Edge Intelligence Workshop 2022

19 - 20 September, 2022 - Montréal, Québec, Canada


In parallel with the workshop, we organize a competition. It is not required to participate in the competition to have a paper accepted at the workshop.

Main Guidelines

The aim of the competition is to achieve the best possible accuracy in a classification task given a limited training time. The best three teams will receive awards and will be invited to present their solution during the workshop.

In more detail, the training will be performed on an Nvidia V100 GPU with 32GB memory, running with an Intel(R) Xeon(R) Gold 6230 CPU @ 2.10GHz processor, with 12GB of RAM memory, with an allowed training time of 10 minutes.

The competition will be preceded by an open trial phase where participants can stress their methods using a publicly available dataset (CIFAR-10). But the final dataset used for ranking the submissions will remain secret.

To participate, the candidates must send a pdf describing their method with their code as supplementary material (more details in the next section). The description can be short (1 page is enough). The candidates should send their code and pdf in a zip file to the workshop email at: edge.intelligence.workshop@gmail.com

Details and Important Dates

During the trial phase, participants can download all needed code from here. For this phase, contestants can use the provided code with CIFAR10 dataset and should try to achieve the best possible accuracy using limited training time.

Once the participants have their submission ready, they can submit it using the easychair link for the challenge (available soon). Before the workshop, submissions will be evaluated using a different dataset (unknown to the participants). The submissions will be evaluated by running the code for a duration of 10 minutes. The evaluation consists in classifying 10 classes with inputs made of 32 by 32 RGB images. 500 inputs per class are available during training and 100 per class for test. Note that during the evaluation, we consider data pre-processing, network architecture, and the way the network is trained (optimizer, learning rate… etc) the participant will provide, and we only change the input training and test dataset.

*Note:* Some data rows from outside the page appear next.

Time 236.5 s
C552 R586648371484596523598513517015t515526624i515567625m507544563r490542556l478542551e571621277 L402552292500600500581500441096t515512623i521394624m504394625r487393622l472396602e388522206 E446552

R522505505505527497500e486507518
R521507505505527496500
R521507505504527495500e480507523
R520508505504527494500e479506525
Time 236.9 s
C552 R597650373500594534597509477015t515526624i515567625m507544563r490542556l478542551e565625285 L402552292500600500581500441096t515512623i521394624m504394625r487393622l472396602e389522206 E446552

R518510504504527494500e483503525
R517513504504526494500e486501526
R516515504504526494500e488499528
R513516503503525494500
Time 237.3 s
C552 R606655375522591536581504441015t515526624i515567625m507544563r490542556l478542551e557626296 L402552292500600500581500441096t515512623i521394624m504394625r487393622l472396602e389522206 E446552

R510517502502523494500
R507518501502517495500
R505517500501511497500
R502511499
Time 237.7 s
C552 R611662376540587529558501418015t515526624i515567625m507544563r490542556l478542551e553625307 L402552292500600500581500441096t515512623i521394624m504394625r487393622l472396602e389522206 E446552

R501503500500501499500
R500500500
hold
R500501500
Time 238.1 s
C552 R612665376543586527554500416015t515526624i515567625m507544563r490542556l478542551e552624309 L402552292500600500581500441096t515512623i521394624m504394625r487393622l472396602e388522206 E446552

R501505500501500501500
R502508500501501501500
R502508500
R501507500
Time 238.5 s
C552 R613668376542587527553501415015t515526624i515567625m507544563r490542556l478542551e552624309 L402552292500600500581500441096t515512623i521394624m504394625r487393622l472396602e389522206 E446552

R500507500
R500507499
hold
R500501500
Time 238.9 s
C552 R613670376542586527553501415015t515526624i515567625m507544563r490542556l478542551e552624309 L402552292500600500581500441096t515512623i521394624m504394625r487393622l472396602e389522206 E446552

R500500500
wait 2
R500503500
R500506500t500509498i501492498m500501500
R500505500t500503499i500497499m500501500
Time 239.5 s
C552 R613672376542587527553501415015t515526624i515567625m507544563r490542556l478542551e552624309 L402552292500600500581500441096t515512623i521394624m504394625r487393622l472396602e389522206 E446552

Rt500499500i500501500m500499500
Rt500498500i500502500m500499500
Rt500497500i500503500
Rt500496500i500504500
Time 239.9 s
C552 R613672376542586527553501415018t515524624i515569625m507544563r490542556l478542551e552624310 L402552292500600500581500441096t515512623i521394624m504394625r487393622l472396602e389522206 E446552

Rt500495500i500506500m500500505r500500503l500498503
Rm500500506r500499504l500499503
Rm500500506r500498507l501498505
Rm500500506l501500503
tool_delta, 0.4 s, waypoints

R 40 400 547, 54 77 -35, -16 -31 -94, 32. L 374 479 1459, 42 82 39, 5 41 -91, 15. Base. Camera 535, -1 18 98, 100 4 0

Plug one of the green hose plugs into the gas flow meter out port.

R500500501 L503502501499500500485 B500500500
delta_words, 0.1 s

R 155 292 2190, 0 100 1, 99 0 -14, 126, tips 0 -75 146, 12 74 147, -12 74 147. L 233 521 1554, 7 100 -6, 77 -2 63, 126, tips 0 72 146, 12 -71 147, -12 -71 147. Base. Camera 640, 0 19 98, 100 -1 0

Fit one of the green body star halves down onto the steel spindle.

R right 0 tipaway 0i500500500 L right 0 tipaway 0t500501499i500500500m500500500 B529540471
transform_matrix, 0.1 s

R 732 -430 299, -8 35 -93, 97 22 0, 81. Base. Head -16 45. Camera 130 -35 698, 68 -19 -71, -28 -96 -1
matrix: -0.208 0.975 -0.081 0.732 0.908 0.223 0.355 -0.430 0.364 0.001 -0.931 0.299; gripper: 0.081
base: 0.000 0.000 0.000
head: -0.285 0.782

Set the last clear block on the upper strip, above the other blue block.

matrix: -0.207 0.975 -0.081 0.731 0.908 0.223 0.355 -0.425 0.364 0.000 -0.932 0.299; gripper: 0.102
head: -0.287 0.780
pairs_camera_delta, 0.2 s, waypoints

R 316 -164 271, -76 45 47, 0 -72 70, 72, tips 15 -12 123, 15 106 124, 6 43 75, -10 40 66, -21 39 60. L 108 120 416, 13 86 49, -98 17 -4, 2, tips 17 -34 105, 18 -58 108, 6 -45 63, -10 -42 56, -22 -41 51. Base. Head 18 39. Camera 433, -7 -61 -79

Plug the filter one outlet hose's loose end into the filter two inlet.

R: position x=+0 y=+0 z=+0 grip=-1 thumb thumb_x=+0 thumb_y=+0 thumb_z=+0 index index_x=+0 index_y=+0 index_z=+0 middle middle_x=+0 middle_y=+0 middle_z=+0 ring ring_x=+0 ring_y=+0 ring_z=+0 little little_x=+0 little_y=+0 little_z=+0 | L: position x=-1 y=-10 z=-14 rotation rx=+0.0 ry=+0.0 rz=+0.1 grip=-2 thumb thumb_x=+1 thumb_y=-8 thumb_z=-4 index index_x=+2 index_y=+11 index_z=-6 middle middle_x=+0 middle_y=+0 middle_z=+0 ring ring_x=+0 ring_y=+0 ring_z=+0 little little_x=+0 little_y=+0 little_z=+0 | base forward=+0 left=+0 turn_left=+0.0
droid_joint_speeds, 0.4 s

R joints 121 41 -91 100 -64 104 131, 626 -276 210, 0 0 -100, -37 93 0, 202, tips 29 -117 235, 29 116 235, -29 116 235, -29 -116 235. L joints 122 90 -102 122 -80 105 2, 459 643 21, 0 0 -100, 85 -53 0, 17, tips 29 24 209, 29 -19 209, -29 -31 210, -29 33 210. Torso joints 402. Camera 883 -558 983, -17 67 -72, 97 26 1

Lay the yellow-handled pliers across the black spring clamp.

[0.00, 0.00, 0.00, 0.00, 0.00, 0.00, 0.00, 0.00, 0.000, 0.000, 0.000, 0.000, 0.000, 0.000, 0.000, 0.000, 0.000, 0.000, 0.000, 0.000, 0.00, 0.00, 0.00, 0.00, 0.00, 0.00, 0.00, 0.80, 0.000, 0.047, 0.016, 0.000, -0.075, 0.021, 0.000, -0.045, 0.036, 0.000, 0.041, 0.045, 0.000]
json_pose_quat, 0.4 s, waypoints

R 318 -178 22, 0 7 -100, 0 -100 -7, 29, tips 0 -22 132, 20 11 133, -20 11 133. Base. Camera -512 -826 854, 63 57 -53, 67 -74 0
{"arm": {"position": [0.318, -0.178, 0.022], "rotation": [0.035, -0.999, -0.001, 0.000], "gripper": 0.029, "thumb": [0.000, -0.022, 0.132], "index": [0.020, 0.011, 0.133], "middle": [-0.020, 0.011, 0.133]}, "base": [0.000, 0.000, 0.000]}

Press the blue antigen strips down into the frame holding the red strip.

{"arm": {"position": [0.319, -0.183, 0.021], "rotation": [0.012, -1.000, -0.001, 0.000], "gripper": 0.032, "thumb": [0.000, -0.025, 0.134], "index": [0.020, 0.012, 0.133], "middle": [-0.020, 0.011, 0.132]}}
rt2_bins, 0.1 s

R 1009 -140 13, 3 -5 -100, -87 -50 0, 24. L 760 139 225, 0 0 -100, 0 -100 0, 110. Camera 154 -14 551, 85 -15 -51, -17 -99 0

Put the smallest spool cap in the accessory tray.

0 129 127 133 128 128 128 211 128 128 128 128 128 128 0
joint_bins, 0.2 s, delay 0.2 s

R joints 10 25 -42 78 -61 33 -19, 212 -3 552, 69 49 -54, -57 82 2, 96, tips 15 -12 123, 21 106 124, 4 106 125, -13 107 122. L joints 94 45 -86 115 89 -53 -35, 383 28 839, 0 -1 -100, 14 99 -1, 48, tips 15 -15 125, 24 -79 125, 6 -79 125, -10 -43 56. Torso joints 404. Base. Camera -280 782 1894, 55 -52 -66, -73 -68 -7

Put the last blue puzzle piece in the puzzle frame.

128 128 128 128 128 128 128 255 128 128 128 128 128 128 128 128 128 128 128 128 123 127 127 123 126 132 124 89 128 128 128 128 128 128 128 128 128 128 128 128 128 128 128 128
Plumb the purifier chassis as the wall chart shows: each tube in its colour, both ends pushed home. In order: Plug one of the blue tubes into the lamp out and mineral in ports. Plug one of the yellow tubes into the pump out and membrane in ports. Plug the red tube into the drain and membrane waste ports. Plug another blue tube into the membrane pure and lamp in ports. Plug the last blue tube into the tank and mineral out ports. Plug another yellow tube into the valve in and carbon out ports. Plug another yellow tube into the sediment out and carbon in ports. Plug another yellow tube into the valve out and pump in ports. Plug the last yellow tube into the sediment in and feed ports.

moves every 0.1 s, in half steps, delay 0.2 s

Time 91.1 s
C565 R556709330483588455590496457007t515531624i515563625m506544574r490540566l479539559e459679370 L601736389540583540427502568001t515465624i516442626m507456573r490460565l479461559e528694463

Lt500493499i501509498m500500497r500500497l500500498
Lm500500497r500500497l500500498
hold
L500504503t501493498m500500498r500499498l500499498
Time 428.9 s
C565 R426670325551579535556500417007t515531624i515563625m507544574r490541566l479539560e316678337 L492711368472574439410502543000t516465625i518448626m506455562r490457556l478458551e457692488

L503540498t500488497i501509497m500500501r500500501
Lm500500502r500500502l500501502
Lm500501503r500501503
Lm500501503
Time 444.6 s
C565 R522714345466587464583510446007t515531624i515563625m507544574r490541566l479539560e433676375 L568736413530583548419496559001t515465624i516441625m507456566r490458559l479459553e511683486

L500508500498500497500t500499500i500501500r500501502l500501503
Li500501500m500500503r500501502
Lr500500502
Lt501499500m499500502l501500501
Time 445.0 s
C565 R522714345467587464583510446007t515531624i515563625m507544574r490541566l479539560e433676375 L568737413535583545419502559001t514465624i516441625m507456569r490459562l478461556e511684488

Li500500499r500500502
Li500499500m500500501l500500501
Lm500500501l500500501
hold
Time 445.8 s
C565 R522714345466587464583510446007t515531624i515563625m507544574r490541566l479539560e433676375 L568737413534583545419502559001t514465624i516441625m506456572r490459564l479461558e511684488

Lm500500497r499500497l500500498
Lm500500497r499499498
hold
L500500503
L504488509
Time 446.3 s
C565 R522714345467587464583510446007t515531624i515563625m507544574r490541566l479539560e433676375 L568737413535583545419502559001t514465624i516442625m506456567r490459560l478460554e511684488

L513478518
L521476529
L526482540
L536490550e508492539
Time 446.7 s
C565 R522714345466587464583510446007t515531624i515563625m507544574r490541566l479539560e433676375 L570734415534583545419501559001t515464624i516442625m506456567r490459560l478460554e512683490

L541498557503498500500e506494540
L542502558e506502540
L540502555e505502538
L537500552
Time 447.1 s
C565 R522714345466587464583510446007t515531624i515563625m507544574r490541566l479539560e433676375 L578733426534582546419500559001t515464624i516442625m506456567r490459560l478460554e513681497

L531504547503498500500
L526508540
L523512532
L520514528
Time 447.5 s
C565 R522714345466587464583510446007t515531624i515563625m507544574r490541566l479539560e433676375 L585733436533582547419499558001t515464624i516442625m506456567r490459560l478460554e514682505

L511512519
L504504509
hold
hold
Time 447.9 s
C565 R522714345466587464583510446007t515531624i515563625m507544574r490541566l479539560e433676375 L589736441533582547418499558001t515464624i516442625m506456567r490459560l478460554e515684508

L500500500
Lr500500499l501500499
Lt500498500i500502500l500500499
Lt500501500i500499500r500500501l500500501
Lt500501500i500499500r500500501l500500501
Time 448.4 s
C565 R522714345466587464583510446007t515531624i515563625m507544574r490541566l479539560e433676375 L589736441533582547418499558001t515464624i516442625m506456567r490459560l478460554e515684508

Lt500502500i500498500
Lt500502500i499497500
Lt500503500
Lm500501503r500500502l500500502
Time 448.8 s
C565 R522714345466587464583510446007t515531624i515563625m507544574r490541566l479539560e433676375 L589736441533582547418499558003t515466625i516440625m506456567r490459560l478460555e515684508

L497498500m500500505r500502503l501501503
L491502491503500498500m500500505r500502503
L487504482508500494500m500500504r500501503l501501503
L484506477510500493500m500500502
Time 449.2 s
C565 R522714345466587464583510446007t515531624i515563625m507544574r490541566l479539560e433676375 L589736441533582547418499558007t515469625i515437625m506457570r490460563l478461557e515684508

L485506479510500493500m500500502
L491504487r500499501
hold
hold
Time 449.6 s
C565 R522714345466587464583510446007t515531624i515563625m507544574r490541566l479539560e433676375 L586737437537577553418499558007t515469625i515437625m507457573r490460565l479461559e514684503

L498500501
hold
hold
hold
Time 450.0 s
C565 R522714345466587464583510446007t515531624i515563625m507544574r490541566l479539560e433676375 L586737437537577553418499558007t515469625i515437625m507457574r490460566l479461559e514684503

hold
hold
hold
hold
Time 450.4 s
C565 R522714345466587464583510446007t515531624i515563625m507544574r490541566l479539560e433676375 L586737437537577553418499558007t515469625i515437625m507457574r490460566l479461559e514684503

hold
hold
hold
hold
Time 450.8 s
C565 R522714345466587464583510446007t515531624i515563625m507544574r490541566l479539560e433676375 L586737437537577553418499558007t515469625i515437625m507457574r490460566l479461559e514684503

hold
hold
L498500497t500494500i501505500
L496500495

As the purpose of the competition is to evaluate the ability to quickly train systems, it is forbidden to rely on pre-trained models or additional data. Ranked submissions will be checked and discarded if they do so.

Note that during evaluation, we will kill the running process after 10 minutes of training. So participants are advised to save their model regularly to avoid missing the deadline.

Methods will be ranked according to the accuracy they achieve after 10 minutes of training.